Well, I'd say you're being way to harsh on yourself.

You have the innate talent. I'd say that you're working from the wrong direction though. You have some agility in your voice and that is an awesome asset not many have/can control. However you wail and search for notes waaaay too much. This leads to many of the notes being 'sour'.

I can only speak from my own experience (started singing in the shower at 22 years of age, I'm 29 now) and it was at around 25 that I started singing with my ears (if that doesn't get me into the funny farm..), being EXTREMELY attentive to every note I took and if I was just a wee bit off pitch, I would always acknowledge it and re-try.

Pitch has been my biggest issue and the one I worked with the most and still continue to do. But to improve in that area, one must be willing to listen carefully to oneself while singing. Training your ears while training your voice. You're not tone deaf, but for acapella things you need to practice a lot by listening.

Keep up the good work, because you have what it takes to be a great singer..ess.. Singstress..

Am I drunk?

Link to comment
Share on other sites

Thanks so much for your honest feedback, it's really appreciated!!

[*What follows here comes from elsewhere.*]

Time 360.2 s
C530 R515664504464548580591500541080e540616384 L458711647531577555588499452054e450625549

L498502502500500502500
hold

Would you mind explaining what you mean by 'wail' in terms of singing and searching for notes, as i'm not familiar with these terms? If i am familiar then i can work in these things. Cheers. I've also only recorded into my iphone microphone which probably doesn't help ha! Thank you

Arouna

Link to comment
Share on other sites

Wailing would in the context be quick interval leaps. I am no expert at it but I'll show you what I mean (this is also an iphone recording, nice to see someone else using the phone for musical purposes! :D)

Around 1:20 or 1:30...

https://soundcloud.com/archdementh/no-time-for-us

It's a bit iffy but I improvised it on the spot (as I assume you did as well while recording).

Link to comment
Share on other sites

Thanks Snejk and Jugulator for your comments. You're both amazing singers - wow! I feel unworthy :)

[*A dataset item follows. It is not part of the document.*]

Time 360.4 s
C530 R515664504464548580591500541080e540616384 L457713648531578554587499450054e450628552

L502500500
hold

Jugulator thanks for your feedback. Can you expand a little on what I may do to improve my voice, as every ear hears something different I guess , and as per the other comments which I am trying to take on board, i'm a little confused :/ ?

Many thanks!;)

Link to comment
Share on other sites

You have a really good sound. You do not sound like a strangled frog so that is something to stop worrying about. :lol:

One thing I would suggest. Sing without too much embellishments for awhile. That is like the icing on a cake. A little is awesome. Too much or Too rich ruins it. Bake the cake first. When you have a great foundation then the embellishments will add to the sound instead of taking away from it.

The first line was awesome, Then you started to add a little too much.

I write this to help you not to discourage. I would love to hear more. :)

Link to comment
Share on other sites

The embellishments are Licks and Runs. Taking a note or syllable that should be a steady pitch and making a new melody around it. A little can be awesome but too much can take away from the meaning of the song.

Vocal acrobatics. :cool:

Link to comment
Share on other sites

Exactly. Beyonce is one example of one who is skilled but still wails to such a degree it's detrimental to the song and seems more like a way to flaunt her prowess :/ I do it sparingly because sometimes it just catches an emotion that a straight melody line doesn't. But they are always improvised, never pre-written.. At least that's how I work :P

EDIT: I googled it and it seems "wailing" as a term describing agile interval leaps is not very common in English o_O Weird because here you hear it all the time "att waila sönder en låt" (to ruin a song by wailing). It's not even a Swedish word, yet everyone who's watched Idol or The Voice here hears the judges using the term constantly when someone does "licks and runs"..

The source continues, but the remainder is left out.